Assim, a singularidade só pode ser afirmada com o conhecimento daquilo que os objetos são, sendo as essências universais e inespaciais. Neste sentido, a fenomenologia deve ser entendida como estudo dos atos da consciência, instância produtora de sentido, o que explica a ideia de que o mundo se torna subjetivo. Para Cardin (2009), se não existisse a dimensão do fora da experiência, haveria por parte da reflexão a regressão ao infinito, não havendo nenhuma garantia para o conhecimento. Assim se apresenta o idealismo transcendental de Husserl.

Poderíamos perguntar já aqui o que o corpo tem com tudo isso. Na verdade, nossa pergunta é quase isso, pois não é o que o corpo tem com tudo isso, mas como fica a compreensão do corpo – ou melhor, o que vem a ser um corpo aqui. A tese fundamental da fenomenologia, que é a da intencionalidade da consciência, nos faz refletir sobre o que é o corpo, tomado como inseparável dos demais objetos.

Considerada uma das principais correntes filosóficas do século XX, a fenomenologia traz uma considerável contribuição para a investigação da noção de corpo. Na verdade, essa noção cresce em importância no próprio desenvolvimento do pensamento de Husserl. (CARDIN, p. 51, 2009).

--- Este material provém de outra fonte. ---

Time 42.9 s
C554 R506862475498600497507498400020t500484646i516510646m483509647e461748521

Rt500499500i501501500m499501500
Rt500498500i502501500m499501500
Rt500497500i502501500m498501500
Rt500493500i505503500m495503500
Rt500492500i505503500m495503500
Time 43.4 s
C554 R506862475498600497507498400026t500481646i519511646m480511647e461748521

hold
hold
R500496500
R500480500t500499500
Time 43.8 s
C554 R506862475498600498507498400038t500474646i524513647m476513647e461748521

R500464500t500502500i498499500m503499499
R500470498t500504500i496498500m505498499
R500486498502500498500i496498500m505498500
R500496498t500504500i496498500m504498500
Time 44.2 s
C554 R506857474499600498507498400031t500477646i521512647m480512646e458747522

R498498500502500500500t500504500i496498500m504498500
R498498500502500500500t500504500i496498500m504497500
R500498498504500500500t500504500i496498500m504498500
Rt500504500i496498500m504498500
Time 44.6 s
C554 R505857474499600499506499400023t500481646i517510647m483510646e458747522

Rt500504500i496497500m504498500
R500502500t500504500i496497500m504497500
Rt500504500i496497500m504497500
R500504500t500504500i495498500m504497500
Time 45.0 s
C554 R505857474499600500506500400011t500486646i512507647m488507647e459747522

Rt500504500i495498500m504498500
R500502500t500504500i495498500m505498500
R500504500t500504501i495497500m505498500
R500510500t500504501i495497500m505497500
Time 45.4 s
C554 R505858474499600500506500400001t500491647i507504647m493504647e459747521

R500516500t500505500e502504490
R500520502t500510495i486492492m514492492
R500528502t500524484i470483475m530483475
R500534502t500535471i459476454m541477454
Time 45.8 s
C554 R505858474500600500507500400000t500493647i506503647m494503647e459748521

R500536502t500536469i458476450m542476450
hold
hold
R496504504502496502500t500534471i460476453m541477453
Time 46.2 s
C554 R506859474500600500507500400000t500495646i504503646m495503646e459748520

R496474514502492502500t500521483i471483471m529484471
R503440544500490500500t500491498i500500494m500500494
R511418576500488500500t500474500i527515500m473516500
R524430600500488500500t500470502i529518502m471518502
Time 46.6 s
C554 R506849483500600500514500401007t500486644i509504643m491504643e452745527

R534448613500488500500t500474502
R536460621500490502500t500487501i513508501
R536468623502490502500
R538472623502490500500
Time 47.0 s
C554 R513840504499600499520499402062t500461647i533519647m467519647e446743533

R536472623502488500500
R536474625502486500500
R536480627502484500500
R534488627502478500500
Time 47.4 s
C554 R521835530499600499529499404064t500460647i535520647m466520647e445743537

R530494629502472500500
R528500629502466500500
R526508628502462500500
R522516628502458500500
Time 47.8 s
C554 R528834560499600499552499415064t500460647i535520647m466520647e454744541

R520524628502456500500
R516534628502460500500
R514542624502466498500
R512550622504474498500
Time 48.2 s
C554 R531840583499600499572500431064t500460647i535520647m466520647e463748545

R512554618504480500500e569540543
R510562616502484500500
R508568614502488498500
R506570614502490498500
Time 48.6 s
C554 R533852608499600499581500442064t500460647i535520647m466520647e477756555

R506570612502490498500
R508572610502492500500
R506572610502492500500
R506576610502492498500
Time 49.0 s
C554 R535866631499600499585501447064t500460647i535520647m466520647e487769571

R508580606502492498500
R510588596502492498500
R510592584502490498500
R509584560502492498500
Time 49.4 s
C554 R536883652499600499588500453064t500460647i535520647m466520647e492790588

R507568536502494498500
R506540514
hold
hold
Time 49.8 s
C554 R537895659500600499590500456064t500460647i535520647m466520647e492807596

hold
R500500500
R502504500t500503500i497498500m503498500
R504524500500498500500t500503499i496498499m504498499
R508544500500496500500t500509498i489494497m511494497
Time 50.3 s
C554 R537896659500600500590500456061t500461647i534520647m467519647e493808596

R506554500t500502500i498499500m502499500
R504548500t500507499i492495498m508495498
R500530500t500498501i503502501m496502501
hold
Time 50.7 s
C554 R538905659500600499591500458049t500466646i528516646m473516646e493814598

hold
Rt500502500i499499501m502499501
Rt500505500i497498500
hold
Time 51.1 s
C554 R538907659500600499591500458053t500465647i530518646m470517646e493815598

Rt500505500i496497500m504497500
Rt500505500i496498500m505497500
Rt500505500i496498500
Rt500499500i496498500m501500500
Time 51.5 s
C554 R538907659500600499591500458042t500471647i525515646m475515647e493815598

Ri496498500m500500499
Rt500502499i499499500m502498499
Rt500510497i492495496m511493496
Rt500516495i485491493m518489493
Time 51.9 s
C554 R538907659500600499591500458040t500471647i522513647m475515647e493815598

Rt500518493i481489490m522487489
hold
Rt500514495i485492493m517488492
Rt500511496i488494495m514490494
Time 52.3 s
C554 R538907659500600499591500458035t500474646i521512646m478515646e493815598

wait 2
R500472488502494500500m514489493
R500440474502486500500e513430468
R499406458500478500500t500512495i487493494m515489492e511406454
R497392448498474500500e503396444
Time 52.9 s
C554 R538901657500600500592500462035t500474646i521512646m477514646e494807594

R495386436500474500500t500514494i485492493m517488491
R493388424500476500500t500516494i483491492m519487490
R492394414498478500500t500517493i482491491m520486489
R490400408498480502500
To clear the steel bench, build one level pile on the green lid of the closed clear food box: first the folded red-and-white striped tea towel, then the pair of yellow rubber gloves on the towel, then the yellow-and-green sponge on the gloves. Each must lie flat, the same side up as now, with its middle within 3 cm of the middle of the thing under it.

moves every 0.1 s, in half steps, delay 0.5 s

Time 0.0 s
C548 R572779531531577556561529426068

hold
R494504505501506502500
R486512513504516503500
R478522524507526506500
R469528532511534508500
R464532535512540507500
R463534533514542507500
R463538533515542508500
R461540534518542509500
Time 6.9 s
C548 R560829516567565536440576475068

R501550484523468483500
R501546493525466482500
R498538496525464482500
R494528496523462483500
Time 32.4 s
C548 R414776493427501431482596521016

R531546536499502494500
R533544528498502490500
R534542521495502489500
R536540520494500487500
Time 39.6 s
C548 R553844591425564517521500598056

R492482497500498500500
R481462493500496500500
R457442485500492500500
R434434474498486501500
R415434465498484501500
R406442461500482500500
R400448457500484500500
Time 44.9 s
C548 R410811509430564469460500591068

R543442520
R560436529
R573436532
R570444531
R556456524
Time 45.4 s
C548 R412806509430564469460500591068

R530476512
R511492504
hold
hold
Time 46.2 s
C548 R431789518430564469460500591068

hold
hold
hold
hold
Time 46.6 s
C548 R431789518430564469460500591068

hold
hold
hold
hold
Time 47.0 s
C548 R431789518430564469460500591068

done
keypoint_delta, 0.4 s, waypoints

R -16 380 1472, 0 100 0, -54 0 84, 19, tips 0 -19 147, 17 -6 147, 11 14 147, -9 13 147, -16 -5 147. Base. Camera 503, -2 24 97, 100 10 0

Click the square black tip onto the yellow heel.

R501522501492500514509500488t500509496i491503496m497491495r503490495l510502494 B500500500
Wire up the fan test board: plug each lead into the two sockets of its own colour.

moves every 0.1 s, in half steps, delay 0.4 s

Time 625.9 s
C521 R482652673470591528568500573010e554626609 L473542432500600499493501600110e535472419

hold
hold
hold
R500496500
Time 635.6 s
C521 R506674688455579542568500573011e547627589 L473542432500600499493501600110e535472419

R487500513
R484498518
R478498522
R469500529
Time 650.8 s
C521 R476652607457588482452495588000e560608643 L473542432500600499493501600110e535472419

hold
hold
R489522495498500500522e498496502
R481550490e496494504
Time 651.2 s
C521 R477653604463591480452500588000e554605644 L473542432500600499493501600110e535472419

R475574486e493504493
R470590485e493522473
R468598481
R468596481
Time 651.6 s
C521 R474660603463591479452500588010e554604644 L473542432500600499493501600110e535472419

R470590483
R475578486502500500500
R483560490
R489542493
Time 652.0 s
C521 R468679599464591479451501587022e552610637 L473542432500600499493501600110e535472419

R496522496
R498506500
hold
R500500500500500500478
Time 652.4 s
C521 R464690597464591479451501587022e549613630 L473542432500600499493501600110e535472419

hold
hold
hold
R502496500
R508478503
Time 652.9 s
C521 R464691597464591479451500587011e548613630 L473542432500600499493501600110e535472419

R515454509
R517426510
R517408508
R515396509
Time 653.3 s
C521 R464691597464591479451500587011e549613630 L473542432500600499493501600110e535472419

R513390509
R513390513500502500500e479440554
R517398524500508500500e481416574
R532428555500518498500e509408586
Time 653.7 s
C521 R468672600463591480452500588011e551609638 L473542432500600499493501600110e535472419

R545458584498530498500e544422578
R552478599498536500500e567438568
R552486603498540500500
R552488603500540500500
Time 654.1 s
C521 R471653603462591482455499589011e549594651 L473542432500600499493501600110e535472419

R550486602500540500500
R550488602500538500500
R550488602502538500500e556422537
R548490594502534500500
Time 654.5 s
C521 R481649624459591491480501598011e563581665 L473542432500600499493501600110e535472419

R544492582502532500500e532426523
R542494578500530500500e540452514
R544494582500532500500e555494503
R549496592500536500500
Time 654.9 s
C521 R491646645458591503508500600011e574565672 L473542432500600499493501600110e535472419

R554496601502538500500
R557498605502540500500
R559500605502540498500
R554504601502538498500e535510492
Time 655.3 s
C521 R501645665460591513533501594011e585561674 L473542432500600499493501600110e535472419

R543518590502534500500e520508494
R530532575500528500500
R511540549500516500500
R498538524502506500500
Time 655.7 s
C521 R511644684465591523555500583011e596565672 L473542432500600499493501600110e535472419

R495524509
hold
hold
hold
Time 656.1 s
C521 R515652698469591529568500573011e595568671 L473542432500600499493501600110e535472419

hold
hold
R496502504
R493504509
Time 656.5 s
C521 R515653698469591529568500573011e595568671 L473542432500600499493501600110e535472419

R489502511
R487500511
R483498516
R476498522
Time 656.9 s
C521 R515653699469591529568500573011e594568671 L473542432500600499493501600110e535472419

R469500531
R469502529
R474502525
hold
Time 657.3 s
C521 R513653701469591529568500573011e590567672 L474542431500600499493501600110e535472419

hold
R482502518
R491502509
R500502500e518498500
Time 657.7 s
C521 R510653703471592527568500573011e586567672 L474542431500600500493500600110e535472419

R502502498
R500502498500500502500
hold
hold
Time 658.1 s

Para Husserl, o corpo é um objeto assim como outros tantos objetos, considerado como corpo objetivo, físico, externo, corpo da anatomia e da fisiologia. Como todo objeto da consciência, o corpo aparece por versões, aspectos múltiplos, já que não temos acesso à observação do todo de uma só vez e é isso que legitima as descrições do fenômeno. Ora, sendo a consciência intencional, sempre relativa a alguma coisa e sendo o corpo um objeto como outro qualquer, temos que a consciência é consciência do corpo, o que implica que o corpo possui intencionalidade própria aos corpos.

Mas seria o corpo para Husserl apenas um simples objeto? Tendo em vista que o corpo possui um papel fundamental no acesso ao mundo e aos outros corpos, Cardin (2009) sugere que vejamos o outro lado da questão e investiguemos o corpo enquanto vivo, ou antes, como carne. Trata-se do corpo como o experimentamos e sentimos. O corpo vivido, pois ele nos é dado de acordo com a maneira subjetiva de sua

apresentação. E “nesse sentido, o corpo é lugar de sensações e emoções. Não se trata de considerar o corpo somente do ponto de vista da percepção externa, mas também do ponto de vista da tomada de consciência das sensações.” (p. 54).

Abrindo mão da dualidade entre a consciência e o corpo, Husserl considera que a corporeidade vem encarnar uma consciência transcendental na qual a dinâmica concreta através dos gestos, nos movimentos, os hábitos, a afetividade se encontra restituída. “Não mais se opõe uma consciência pensante a um corpo receptáculo, mas a totalidade unitária do corpo e do espírito que simplesmente se dá, em sua qualidade carnal unitária.” (Depraz, 2007, p. 16). Assim, sujeito transcendental e mundo sensível se articulam um ao outro numa relação de pertencimento carnal.

Os objetos do mundo que aparecem pela via da consciência de algo em seus perfis, aparecem sempre para um sujeito encarnado, denotando aí a tensão entre duas relevantes perspectivas: o corpo objeto no meio de outros, visado pela consciência; o corpo sujeito via de acesso aos demais objetos.